Para além das consequências imediatas que uma oferta demasiado brusca de carne provoca no mercado, as consequências serão sentidas sobretudo no futuro, com uma diminuição do número de animais disponíveis nos próximos anos e o aumento ainda maior da, já de si insustentável, dependência de carne do exterior. Apesar do aumento de produção verificado em 2022 (+3,1%), a produção nacional de carne de bovino, a mais deficitária das principais espécies, correspondeu apenas a 59,4% das necessidades do mercado. Com os abates verificados recentemente, o custo dos factores de produção e a baixa disponibilidade de alimento, estes valores serão significativamente piores no próximo ano, desequilibrando ainda mais a balança comercial e levando a uma maior dependência do exterior que, não só é má em termos económicos, como leva a uma perda de capacidade de influência do sector nacional.

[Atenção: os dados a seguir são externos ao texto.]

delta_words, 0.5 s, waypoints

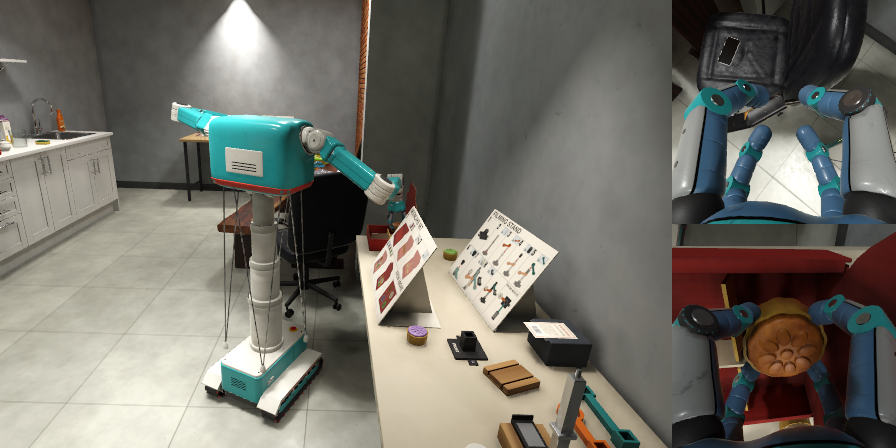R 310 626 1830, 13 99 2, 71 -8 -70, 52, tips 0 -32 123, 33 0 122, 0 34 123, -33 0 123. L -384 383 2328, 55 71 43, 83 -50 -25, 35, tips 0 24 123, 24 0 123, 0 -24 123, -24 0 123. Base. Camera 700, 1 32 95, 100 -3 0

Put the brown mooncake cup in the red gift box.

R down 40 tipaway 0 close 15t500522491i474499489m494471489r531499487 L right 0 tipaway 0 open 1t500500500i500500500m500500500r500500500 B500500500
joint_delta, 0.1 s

A este cenário acresce o risco de perda de alguns mercados relevantes. A exportação de animais vivos tem sido uma boa alternativa comercial para muitas explorações multiplicadoras, mas a pressão social quer na origem, quer no destino, comprometem o futuro destes mercados. As manifestações contra o transporte de animais vivos não são exclusivas da Europa, bastando uma rápida pesquisa para perceber que a pressão é igual ou maior nos mercados de destino, nomeadamente em Israel. A capacidade de mobilização dos movimentos animalistas é, como sempre, muito superior à do sector agrícola e os números são explícitos: das 59.281 pessoas que contribuíram para a consulta pública sobre a revisão da legislação do bem-estar animal, 94% consideraram que a exportação de animais vivos para países fora da União Europeia devia ser proibida. Perante este cenário, os partidos políticos começam a ceder à opinião pública e Alemanha, Áustria, Dinamarca, Luxemburgo e Países Baixos já se mostraram favoráveis às restrições ao transporte. Portugal e outros países europeus têm defendido a sua manutenção, mas a margem de negociação será cada vez menor.
Por outro lado, a exportação alternativa de carcaças que, para além da resolução do problema de transporte poderia significar uma mais-valia económica, levanta sérias questões no que diz respeito às exigências religiosas. Quer o abate Kosher, exigido pelos ritos judaicos, quer o abate Halal, pelos muçulmanos, não são compatíveis com as exigências de bem-estar animal, tendo inclusivamente alguns Estados-Membros da União Europeia já proibido esta prática.
A bovinicultura de carne desempenha um papel fundamental a nível económico, social e ambiental, contribuindo para a fixação de populações nos meios rurais, a preservação da paisagem, de ecossistemas e a ocupação de áreas marginais que, sem bovinos, seriam provavelmente deixadas ao abandono, aumentando o risco de incêndios e desertificação. É urgente uma intervenção no sector que conjugue os diversos intervenientes da cadeia, do poder político às organizações de produtores, que permita a sua organização e aumente assim a sua capacidade de resposta a uma conjugação de factores que, caso contrário, o condenará à irrelevância.